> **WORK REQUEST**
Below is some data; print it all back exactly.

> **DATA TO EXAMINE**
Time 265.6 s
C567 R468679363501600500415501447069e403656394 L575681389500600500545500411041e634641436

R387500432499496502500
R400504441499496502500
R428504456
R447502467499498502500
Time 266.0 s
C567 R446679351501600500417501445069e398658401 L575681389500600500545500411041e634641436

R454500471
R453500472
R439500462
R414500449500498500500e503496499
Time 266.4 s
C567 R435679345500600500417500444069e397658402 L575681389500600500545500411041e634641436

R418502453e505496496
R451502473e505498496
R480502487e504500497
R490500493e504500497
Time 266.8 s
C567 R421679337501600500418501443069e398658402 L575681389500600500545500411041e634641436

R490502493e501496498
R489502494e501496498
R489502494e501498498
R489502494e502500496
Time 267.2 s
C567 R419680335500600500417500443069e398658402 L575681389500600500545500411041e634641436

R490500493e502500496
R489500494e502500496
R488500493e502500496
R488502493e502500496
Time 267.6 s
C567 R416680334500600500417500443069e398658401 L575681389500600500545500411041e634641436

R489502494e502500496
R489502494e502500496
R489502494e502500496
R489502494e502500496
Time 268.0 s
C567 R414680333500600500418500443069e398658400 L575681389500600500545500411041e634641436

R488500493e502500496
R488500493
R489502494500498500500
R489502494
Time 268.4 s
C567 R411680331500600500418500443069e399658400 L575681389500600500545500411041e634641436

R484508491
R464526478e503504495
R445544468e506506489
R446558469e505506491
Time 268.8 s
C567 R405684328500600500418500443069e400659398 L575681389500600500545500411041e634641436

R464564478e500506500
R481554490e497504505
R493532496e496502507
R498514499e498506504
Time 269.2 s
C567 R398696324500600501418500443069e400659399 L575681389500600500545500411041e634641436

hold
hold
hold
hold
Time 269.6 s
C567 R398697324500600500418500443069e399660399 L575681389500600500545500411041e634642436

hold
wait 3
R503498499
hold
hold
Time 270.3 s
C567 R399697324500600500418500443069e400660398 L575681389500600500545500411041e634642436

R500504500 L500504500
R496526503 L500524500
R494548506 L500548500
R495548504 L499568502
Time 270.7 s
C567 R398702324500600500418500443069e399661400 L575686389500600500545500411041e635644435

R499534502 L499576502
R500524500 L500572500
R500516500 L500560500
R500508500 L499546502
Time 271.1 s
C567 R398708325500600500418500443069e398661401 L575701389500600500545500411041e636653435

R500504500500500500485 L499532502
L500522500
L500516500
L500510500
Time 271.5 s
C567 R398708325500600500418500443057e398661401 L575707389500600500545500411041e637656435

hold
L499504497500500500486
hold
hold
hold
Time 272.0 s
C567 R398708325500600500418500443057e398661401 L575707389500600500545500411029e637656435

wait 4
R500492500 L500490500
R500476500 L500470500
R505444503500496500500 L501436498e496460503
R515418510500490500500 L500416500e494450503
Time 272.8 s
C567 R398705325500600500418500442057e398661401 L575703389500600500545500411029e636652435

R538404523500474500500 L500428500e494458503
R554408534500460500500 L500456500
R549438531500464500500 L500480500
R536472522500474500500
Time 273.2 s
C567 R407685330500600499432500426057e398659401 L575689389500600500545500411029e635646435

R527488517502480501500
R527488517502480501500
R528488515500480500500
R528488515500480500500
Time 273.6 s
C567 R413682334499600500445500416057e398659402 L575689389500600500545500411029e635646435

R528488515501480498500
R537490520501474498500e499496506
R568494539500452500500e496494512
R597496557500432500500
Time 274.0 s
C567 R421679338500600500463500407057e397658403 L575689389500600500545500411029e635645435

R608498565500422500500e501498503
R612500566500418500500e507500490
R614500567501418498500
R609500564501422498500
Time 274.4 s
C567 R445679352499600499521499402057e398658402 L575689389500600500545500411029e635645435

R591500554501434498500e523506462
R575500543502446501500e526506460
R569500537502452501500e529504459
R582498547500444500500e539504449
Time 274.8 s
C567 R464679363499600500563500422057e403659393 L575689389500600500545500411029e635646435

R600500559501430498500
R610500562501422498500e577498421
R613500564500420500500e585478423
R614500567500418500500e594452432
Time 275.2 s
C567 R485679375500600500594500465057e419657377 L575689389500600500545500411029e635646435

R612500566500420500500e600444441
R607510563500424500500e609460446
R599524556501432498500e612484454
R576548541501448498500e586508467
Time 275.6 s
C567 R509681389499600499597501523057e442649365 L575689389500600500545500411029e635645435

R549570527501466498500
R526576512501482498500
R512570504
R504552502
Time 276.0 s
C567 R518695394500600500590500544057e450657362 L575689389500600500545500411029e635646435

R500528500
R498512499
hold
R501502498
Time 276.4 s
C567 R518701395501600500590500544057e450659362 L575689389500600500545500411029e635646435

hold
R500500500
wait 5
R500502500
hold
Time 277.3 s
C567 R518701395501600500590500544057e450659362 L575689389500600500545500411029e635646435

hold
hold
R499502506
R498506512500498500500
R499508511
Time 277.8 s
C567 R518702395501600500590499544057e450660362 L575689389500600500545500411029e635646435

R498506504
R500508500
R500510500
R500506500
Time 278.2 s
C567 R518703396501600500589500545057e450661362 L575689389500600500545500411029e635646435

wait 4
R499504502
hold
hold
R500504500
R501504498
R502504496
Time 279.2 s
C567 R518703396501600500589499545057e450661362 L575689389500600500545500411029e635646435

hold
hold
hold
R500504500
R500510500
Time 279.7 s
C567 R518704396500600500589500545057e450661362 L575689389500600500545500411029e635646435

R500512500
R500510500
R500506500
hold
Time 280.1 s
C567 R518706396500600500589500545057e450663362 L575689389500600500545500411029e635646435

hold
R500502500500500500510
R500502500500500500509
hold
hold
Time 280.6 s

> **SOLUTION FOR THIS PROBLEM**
Time 265.6 s
C567 R468679363501600500415501447069e403656394 L575681389500600500545500411041e634641436

R387500432499496502500
R400504441499496502500
R428504456
R447502467499498502500
Time 266.0 s
C567 R446679351501600500417501445069e398658401 L575681389500600500545500411041e634641436

R454500471
R453500472
R439500462
R414500449500498500500e503496499
Time 266.4 s
C567 R435679345500600500417500444069e397658402 L575681389500600500545500411041e634641436

R418502453e505496496
R451502473e505498496
R480502487e504500497
R490500493e504500497
Time 266.8 s
C567 R421679337501600500418501443069e398658402 L575681389500600500545500411041e634641436

R490502493e501496498
R489502494e501496498
R489502494e501498498
R489502494e502500496
Time 267.2 s
C567 R419680335500600500417500443069e398658402 L575681389500600500545500411041e634641436

R490500493e502500496
R489500494e502500496
R488500493e502500496
R488502493e502500496
Time 267.6 s
C567 R416680334500600500417500443069e398658401 L575681389500600500545500411041e634641436

R489502494e502500496
R489502494e502500496
R489502494e502500496
R489502494e502500496
Time 268.0 s
C567 R414680333500600500418500443069e398658400 L575681389500600500545500411041e634641436

R488500493e502500496
R488500493
R489502494500498500500
R489502494
Time 268.4 s
C567 R411680331500600500418500443069e399658400 L575681389500600500545500411041e634641436

R484508491
R464526478e503504495
R445544468e506506489
R446558469e505506491
Time 268.8 s
C567 R405684328500600500418500443069e400659398 L575681389500600500545500411041e634641436

R464564478e500506500
R481554490e497504505
R493532496e496502507
R498514499e498506504
Time 269.2 s
C567 R398696324500600501418500443069e400659399 L575681389500600500545500411041e634641436

hold
hold
hold
hold
Time 269.6 s
C567 R398697324500600500418500443069e399660399 L575681389500600500545500411041e634642436

hold
wait 3
R503498499
hold
hold
Time 270.3 s
C567 R399697324500600500418500443069e400660398 L575681389500600500545500411041e634642436

R500504500 L500504500
R496526503 L500524500
R494548506 L500548500
R495548504 L499568502
Time 270.7 s
C567 R398702324500600500418500443069e399661400 L575686389500600500545500411041e635644435

R499534502 L499576502
R500524500 L500572500
R500516500 L500560500
R500508500 L499546502
Time 271.1 s
C567 R398708325500600500418500443069e398661401 L575701389500600500545500411041e636653435

R500504500500500500485 L499532502
L500522500
L500516500
L500510500
Time 271.5 s
C567 R398708325500600500418500443057e398661401 L575707389500600500545500411041e637656435

hold
L499504497500500500486
hold
hold
hold
Time 272.0 s
C567 R398708325500600500418500443057e398661401 L575707389500600500545500411029e637656435

wait 4
R500492500 L500490500
R500476500 L500470500
R505444503500496500500 L501436498e496460503
R515418510500490500500 L500416500e494450503
Time 272.8 s
C567 R398705325500600500418500442057e398661401 L575703389500600500545500411029e636652435

R538404523500474500500 L500428500e494458503
R554408534500460500500 L500456500
R549438531500464500500 L500480500
R536472522500474500500
Time 273.2 s
C567 R407685330500600499432500426057e398659401 L575689389500600500545500411029e635646435

R527488517502480501500
R527488517502480501500
R528488515500480500500
R528488515500480500500
Time 273.6 s
C567 R413682334499600500445500416057e398659402 L575689389500600500545500411029e635646435

R528488515501480498500
R537490520501474498500e499496506
R568494539500452500500e496494512
R597496557500432500500
Time 274.0 s
C567 R421679338500600500463500407057e397658403 L575689389500600500545500411029e635645435

R608498565500422500500e501498503
R612500566500418500500e507500490
R614500567501418498500
R609500564501422498500
Time 274.4 s
C567 R445679352499600499521499402057e398658402 L575689389500600500545500411029e635645435

R591500554501434498500e523506462
R575500543502446501500e526506460
R569500537502452501500e529504459
R582498547500444500500e539504449
Time 274.8 s
C567 R464679363499600500563500422057e403659393 L575689389500600500545500411029e635646435

R600500559501430498500
R610500562501422498500e577498421
R613500564500420500500e585478423
R614500567500418500500e594452432
Time 275.2 s
C567 R485679375500600500594500465057e419657377 L575689389500600500545500411029e635646435

R612500566500420500500e600444441
R607510563500424500500e609460446
R599524556501432498500e612484454
R576548541501448498500e586508467
Time 275.6 s
C567 R509681389499600499597501523057e442649365 L575689389500600500545500411029e635645435

R549570527501466498500
R526576512501482498500
R512570504
R504552502
Time 276.0 s
C567 R518695394500600500590500544057e450657362 L575689389500600500545500411029e635646435

R500528500
R498512499
hold
R501502498
Time 276.4 s
C567 R518701395501600500590500544057e450659362 L575689389500600500545500411029e635646435

hold
R500500500
wait 5
R500502500
hold
Time 277.3 s
C567 R518701395501600500590500544057e450659362 L575689389500600500545500411029e635646435

hold
hold
R499502506
R498506512500498500500
R499508511
Time 277.8 s
C567 R518702395501600500590499544057e450660362 L575689389500600500545500411029e635646435

R498506504
R500508500
R500510500
R500506500
Time 278.2 s
C567 R518703396501600500589500545057e450661362 L575689389500600500545500411029e635646435

wait 4
R499504502
hold
hold
R500504500
R501504498
R502504496
Time 279.2 s
C567 R518703396501600500589499545057e450661362 L575689389500600500545500411029e635646435

hold
hold
hold
R500504500
R500510500
Time 279.7 s
C567 R518704396500600500589500545057e450661362 L575689389500600500545500411029e635646435

R500512500
R500510500
R500506500
hold
Time 280.1 s
C567 R518706396500600500589500545057e450663362 L575689389500600500545500411029e635646435

hold
R500502500500500500510
R500502500500500500509
hold
hold
Time 280.6 s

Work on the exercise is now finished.